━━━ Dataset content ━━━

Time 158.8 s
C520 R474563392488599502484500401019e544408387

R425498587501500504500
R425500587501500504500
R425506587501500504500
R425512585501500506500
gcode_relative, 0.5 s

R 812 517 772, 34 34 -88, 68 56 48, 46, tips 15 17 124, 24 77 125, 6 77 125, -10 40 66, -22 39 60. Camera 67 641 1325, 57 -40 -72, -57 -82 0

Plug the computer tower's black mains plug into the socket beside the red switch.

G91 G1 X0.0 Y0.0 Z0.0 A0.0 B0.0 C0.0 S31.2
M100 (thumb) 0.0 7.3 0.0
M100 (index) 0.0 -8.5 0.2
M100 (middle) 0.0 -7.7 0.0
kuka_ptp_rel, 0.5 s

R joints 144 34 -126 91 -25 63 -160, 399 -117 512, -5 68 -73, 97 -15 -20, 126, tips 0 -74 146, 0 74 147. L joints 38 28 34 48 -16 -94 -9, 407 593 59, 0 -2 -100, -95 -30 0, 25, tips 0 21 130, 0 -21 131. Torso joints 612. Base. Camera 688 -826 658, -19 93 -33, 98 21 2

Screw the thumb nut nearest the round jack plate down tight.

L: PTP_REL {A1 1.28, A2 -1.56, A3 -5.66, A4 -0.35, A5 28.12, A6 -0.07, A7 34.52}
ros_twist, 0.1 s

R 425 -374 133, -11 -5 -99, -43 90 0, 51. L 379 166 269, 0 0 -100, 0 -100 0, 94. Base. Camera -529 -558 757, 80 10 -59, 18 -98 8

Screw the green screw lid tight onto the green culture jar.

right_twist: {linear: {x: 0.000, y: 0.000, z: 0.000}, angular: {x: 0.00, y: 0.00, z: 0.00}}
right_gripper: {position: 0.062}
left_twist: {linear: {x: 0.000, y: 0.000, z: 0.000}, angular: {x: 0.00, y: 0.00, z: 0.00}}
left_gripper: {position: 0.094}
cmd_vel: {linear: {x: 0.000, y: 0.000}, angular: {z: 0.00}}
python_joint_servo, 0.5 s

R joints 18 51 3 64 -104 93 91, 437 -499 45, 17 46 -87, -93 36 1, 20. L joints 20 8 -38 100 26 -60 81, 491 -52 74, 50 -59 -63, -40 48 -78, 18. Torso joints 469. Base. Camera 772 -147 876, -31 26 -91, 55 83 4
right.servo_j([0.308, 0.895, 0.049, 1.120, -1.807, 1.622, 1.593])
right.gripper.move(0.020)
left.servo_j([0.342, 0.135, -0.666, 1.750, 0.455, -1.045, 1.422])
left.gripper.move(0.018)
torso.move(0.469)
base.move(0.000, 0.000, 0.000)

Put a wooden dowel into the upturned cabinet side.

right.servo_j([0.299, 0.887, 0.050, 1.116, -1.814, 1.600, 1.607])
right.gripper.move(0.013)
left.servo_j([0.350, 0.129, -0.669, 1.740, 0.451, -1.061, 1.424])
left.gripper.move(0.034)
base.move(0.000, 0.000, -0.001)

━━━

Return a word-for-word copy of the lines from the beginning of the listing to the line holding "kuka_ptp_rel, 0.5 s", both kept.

Time 158.8 s
C520 R474563392488599502484500401019e544408387

R425498587501500504500
R425500587501500504500
R425506587501500504500
R425512585501500506500
gcode_relative, 0.5 s

R 812 517 772, 34 34 -88, 68 56 48, 46, tips 15 17 124, 24 77 125, 6 77 125, -10 40 66, -22 39 60. Camera 67 641 1325, 57 -40 -72, -57 -82 0

Plug the computer tower's black mains plug into the socket beside the red switch.

G91 G1 X0.0 Y0.0 Z0.0 A0.0 B0.0 C0.0 S31.2
M100 (thumb) 0.0 7.3 0.0
M100 (index) 0.0 -8.5 0.2
M100 (middle) 0.0 -7.7 0.0
kuka_ptp_rel, 0.5 s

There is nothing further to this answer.